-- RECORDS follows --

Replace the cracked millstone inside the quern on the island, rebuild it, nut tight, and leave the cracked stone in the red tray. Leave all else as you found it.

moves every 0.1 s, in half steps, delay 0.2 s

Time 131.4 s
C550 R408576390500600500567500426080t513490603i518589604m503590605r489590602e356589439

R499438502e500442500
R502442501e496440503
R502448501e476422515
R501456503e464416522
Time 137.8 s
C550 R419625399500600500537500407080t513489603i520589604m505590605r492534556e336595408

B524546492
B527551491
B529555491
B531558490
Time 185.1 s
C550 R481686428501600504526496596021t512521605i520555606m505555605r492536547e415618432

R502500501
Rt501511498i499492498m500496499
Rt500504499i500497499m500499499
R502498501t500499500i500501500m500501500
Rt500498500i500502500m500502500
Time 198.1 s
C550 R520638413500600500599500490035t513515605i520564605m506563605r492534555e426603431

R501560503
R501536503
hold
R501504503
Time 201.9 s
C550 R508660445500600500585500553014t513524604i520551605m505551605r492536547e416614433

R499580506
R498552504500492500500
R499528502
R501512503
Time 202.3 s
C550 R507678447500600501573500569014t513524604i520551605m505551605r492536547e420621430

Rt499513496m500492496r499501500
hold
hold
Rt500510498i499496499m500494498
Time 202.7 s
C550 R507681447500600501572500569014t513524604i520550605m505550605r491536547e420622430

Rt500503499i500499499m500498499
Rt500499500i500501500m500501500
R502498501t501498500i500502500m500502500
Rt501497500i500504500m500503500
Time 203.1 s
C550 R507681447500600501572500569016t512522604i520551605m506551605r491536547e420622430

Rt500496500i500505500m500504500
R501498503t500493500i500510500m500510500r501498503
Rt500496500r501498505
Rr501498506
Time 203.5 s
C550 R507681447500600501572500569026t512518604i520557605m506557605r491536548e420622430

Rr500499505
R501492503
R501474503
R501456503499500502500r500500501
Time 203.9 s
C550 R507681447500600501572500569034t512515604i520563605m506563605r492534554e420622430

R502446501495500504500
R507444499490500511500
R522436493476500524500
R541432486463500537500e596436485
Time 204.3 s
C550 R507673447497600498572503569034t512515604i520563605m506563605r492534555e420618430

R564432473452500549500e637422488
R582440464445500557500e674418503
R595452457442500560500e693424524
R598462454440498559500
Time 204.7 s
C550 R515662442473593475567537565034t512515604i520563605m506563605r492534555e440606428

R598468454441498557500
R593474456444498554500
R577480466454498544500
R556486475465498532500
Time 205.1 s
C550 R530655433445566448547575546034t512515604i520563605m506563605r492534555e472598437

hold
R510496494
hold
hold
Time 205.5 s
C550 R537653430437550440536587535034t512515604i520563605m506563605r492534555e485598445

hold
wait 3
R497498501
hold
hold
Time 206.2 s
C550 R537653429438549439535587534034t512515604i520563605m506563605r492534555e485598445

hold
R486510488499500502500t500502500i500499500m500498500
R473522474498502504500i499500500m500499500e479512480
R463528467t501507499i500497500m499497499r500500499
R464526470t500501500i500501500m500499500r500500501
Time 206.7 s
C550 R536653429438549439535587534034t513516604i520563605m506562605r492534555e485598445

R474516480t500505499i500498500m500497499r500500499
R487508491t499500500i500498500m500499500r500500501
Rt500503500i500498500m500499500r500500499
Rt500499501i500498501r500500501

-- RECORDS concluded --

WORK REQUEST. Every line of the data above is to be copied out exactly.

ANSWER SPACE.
Replace the cracked millstone inside the quern on the island, rebuild it, nut tight, and leave the cracked stone in the red tray. Leave all else as you found it.

moves every 0.1 s, in half steps, delay 0.2 s

Time 131.4 s
C550 R408576390500600500567500426080t513490603i518589604m503590605r489590602e356589439

R499438502e500442500
R502442501e496440503
R502448501e476422515
R501456503e464416522
Time 137.8 s
C550 R419625399500600500537500407080t513489603i520589604m505590605r492534556e336595408

B524546492
B527551491
B529555491
B531558490
Time 185.1 s
C550 R481686428501600504526496596021t512521605i520555606m505555605r492536547e415618432

R502500501
Rt501511498i499492498m500496499
Rt500504499i500497499m500499499
R502498501t500499500i500501500m500501500
Rt500498500i500502500m500502500
Time 198.1 s
C550 R520638413500600500599500490035t513515605i520564605m506563605r492534555e426603431

R501560503
R501536503
hold
R501504503
Time 201.9 s
C550 R508660445500600500585500553014t513524604i520551605m505551605r492536547e416614433

R499580506
R498552504500492500500
R499528502
R501512503
Time 202.3 s
C550 R507678447500600501573500569014t513524604i520551605m505551605r492536547e420621430

Rt499513496m500492496r499501500
hold
hold
Rt500510498i499496499m500494498
Time 202.7 s
C550 R507681447500600501572500569014t513524604i520550605m505550605r491536547e420622430

Rt500503499i500499499m500498499
Rt500499500i500501500m500501500
R502498501t501498500i500502500m500502500
Rt501497500i500504500m500503500
Time 203.1 s
C550 R507681447500600501572500569016t512522604i520551605m506551605r491536547e420622430

Rt500496500i500505500m500504500
R501498503t500493500i500510500m500510500r501498503
Rt500496500r501498505
Rr501498506
Time 203.5 s
C550 R507681447500600501572500569026t512518604i520557605m506557605r491536548e420622430

Rr500499505
R501492503
R501474503
R501456503499500502500r500500501
Time 203.9 s
C550 R507681447500600501572500569034t512515604i520563605m506563605r492534554e420622430

R502446501495500504500
R507444499490500511500
R522436493476500524500
R541432486463500537500e596436485
Time 204.3 s
C550 R507673447497600498572503569034t512515604i520563605m506563605r492534555e420618430

R564432473452500549500e637422488
R582440464445500557500e674418503
R595452457442500560500e693424524
R598462454440498559500
Time 204.7 s
C550 R515662442473593475567537565034t512515604i520563605m506563605r492534555e440606428

R598468454441498557500
R593474456444498554500
R577480466454498544500
R556486475465498532500
Time 205.1 s
C550 R530655433445566448547575546034t512515604i520563605m506563605r492534555e472598437

hold
R510496494
hold
hold
Time 205.5 s
C550 R537653430437550440536587535034t512515604i520563605m506563605r492534555e485598445

hold
wait 3
R497498501
hold
hold
Time 206.2 s
C550 R537653429438549439535587534034t512515604i520563605m506563605r492534555e485598445

hold
R486510488499500502500t500502500i500499500m500498500
R473522474498502504500i499500500m500499500e479512480
R463528467t501507499i500497500m499497499r500500499
R464526470t500501500i500501500m500499500r500500501
Time 206.7 s
C550 R536653429438549439535587534034t513516604i520563605m506562605r492534555e485598445

R474516480t500505499i500498500m500497499r500500499
R487508491t499500500i500498500m500499500r500500501
Rt500503500i500498500m500499500r500500499
Rt500499501i500498501r500500501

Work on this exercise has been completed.